Session Information
WERA SES 03 A, Learning to Teach: Building Global Research Capacity for Evidence-Based Decision Making
Symposium
Contribution
This symposium seeks to answer the question of how teachers learn to teach effectively. We examine this question with careful attention to context bringing together historical, theoretical, and empirical work. Beginning in February 2014 we have begun to develop a framework that will allow us to collect data to inform our question across a large number of countries and areas of teaching knowledge. We intend to engage in a review of the state of knowledge from 1980 (when major reforms of and insights into teacher education began in different contexts) to date. We will use “backward mapping” to chart the evolution of the research that has supported current and past innovations in teacher preparation to answer questions such as: does the research literature point to common features of effective teacher education across countries and contexts? Does university-based teacher preparation provide unique opportunities to learn to teach? Is strong content knowledge sufficient to become a good teacher? What is the role of pedagogical content knowledge and other knowledge that is acquired in partnership between teacher education programs and schools? How have strong accountability and standardized testing trends in a growing number of schools systems, affected teacher education and the organization of experiences that support learning to teach?

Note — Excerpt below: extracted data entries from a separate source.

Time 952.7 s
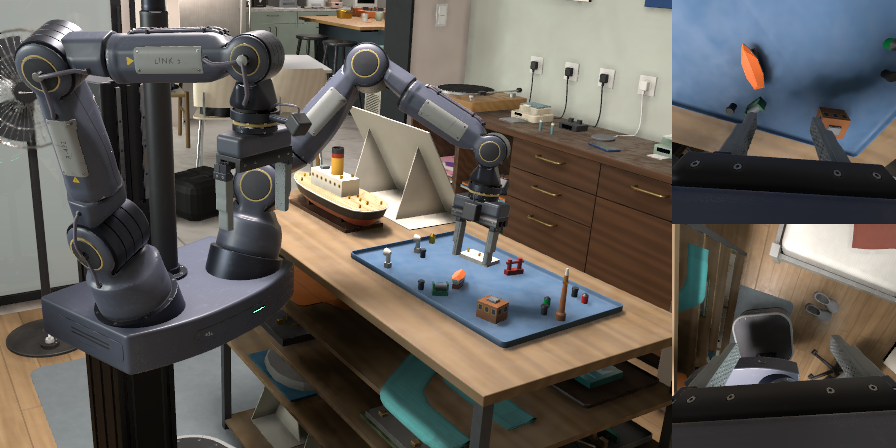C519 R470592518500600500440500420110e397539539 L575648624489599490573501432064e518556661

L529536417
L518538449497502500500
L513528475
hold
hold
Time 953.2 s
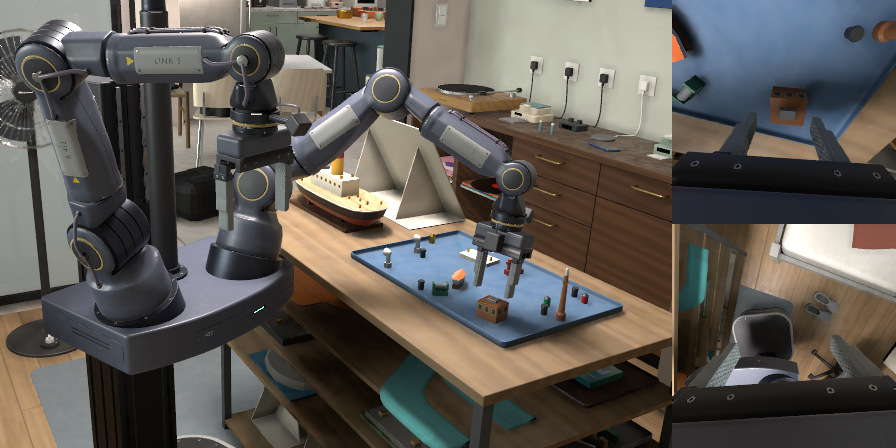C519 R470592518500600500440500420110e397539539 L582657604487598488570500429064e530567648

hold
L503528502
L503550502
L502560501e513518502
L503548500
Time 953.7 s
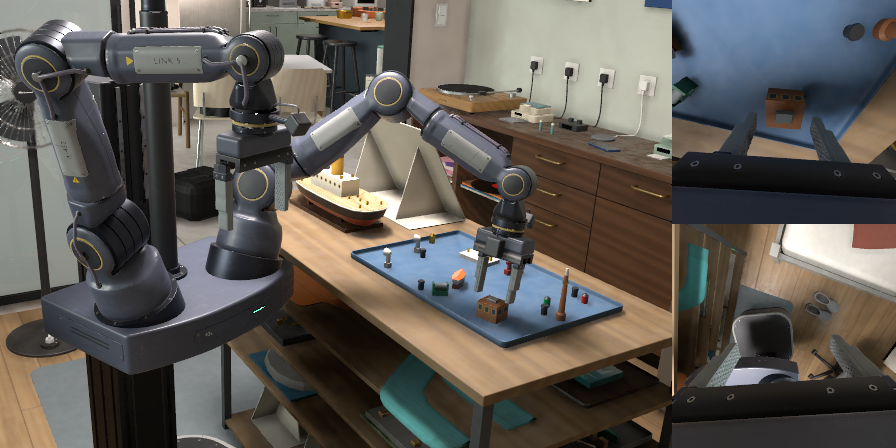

These questions are located at the core of different conceptions of knowledge across the contexts of teacher learning as they interact with what individuals bring with them as they are initiated into teaching. The purpose of this symposium is to introduce our framework and our methodology for data collection. Individual papers will answer question of how teacher learn to teach effectively in different countries considering the history and the theory as well as empirical evidence. These examples will also illustrate the internationally variability in different conceptions of knowledge in the context of learning to teach (e.g., curriculum, what knowledge counts as important among teacher educators and for teacher education, school knowledge, pupil knowledge).
After a short introduction we present four papers using a comparative framework to contrast the literature and research trends from the following countries Bulgaria and Russia, Czech Republic and Slovakia, Ireland and Finland, and the U.S. and the U.K. The first two papers are subject matter specific while the other two cuts across subject matters. The conclusion will seek to discuss the connections between practice, research and policy across these different settings. These papers together demonstrate the complexity embedded in the knowledge that is considered worth having for teachers and by implication students, and the complex history and theory involved in the provision of effective teacher education.
References
Furlong, J. (2013). Education: An anatomy of the discipline. Abingdon, England: Routledge. Mourshed, M., Chijioke, C., & Barber, M. (2010). How the World’s Most Improved School Systems Keep Getting Better. McKinsey & Company. Retrieved [July 8, 2013] from http://www.mckinsey.com/client_service/social_sector/latest_thinking/worlds_most_improved_schools. Tatto, M.T. (2011). Reimagining the education of teachers: The role of comparative and international research. Comparative Education Review, 55, pp. 495-516.